19 ago 2010

¡De sexo no se habla…!

Cuantas veces dejamos de aclarar dudas acerca de la sexualidad porque nos daba vergüenza, miedo, o porque creíamos que los demás podían pensar que no éramos “normales”, o simplemente porque dábamos por sentado que uno debía nacer sabiendo todo lo que implicaba sexualidad, cosa que no sucedía con otros temas: geografía, política, economía, matemática...porque para esto teníamos “permiso para preguntar” sin quedar mal en ningún momento de nuestras vidas, de niños a adultos.

¡Susto de ser descubiertos!, miedo a que los demás se enteraran que no sabíamos todo acerca del “sexo” nos hizo recurrir a amigos, que sabían tan poco como nosotros y que usaban su creatividad para explicar lo que tampoco conocían, iniciaron nuestros errores de concepto.

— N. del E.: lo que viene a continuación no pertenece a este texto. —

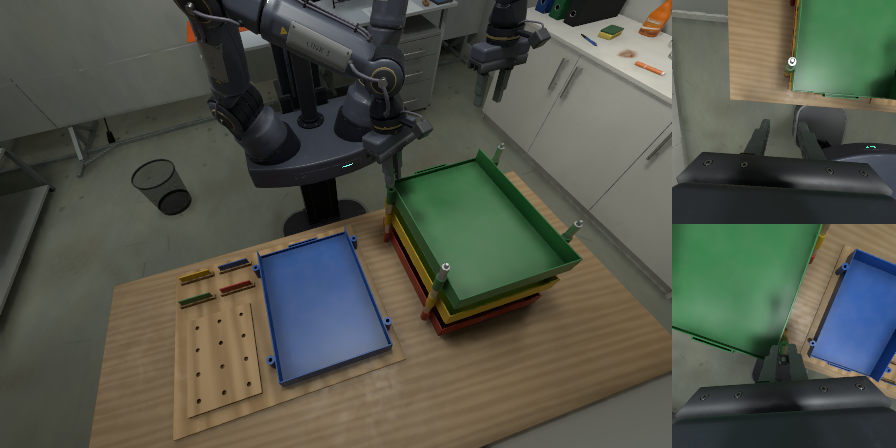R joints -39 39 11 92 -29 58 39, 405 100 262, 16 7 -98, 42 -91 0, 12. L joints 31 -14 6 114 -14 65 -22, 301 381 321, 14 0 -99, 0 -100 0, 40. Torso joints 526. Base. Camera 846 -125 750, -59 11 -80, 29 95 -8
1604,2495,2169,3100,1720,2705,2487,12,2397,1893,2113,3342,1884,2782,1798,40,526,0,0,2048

No había internet, no había educación “para” la sexualidad, que bien podría habernos evitado tomar decisiones incorrectas y muchas frustraciones.

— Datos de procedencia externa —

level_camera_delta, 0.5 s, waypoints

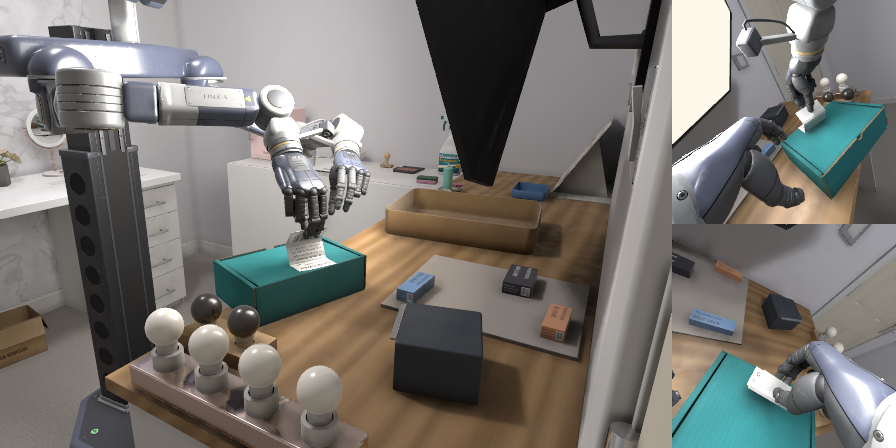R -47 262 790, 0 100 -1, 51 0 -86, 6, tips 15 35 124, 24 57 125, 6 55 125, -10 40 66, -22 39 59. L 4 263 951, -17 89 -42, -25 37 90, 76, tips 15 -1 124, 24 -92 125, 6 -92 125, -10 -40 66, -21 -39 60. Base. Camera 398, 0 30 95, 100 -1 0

Podemos decir que actualmente eso no sucede? Que gracias a la tv, cine, internet y a la existencia de una materia llamada “Educación Sexual” hemos cambiado y ampliado nuestros conocimientos al respecto? Yo diría que hemos ampliado enormemente nuestra gama de mitos y errores de concepto sobre la materia.

Si ni siquiera somos capaces de ensenar a un niño que el pene se llama pene y la vagina vagina, sin diminutivos ni términos sustitutivos, es poco probable que podamos fomentar una comunicación clara y abierta que nos permita relacionarnos con nuestra pareja en forma madura, tomando en cuenta nuestros sentimientos y valores. Los tiempos cambiaron pero la información sobre temas relacionados con sexualidad no ha cambiado.

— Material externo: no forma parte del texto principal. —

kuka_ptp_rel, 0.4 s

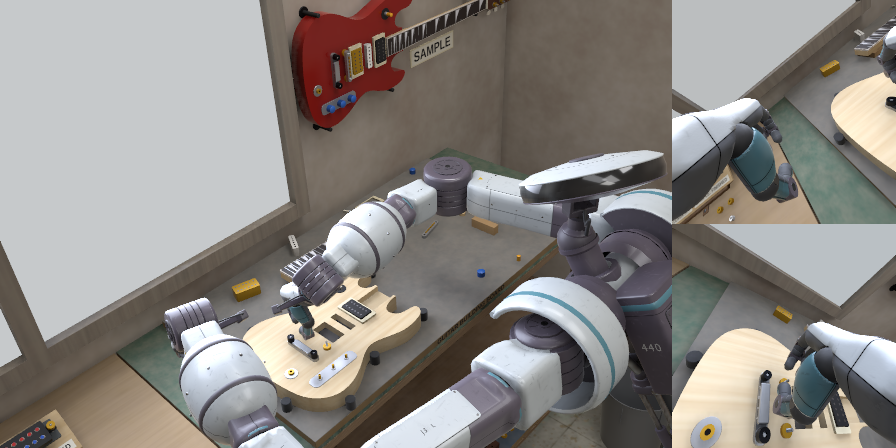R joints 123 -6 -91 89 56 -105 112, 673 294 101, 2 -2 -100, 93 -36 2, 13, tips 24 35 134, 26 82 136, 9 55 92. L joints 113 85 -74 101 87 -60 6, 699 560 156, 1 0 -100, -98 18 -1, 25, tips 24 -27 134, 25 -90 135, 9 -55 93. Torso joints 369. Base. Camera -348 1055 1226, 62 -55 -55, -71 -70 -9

Enseñar temas como comportamiento sexual, respuesta sexual, métodos anticonceptivos, masturbación, relaciones, condones, etc., hace que los padres teman que sus hijos se inicien precozmente en la vida sexual, cuando está demostrado que ensenar estos temas hace más bien que retarden este inicio.

Dejemos nuestros temores, nadie nace sabiendo y mientras el tema no sea tratado en casa, en el colegio, en forma abierta, sin temores ni vergüenza, considerando valores, salud sexual y reproductiva, autoestima, fisiología y comportamiento sexual, seguiremos tan desinformados como antes.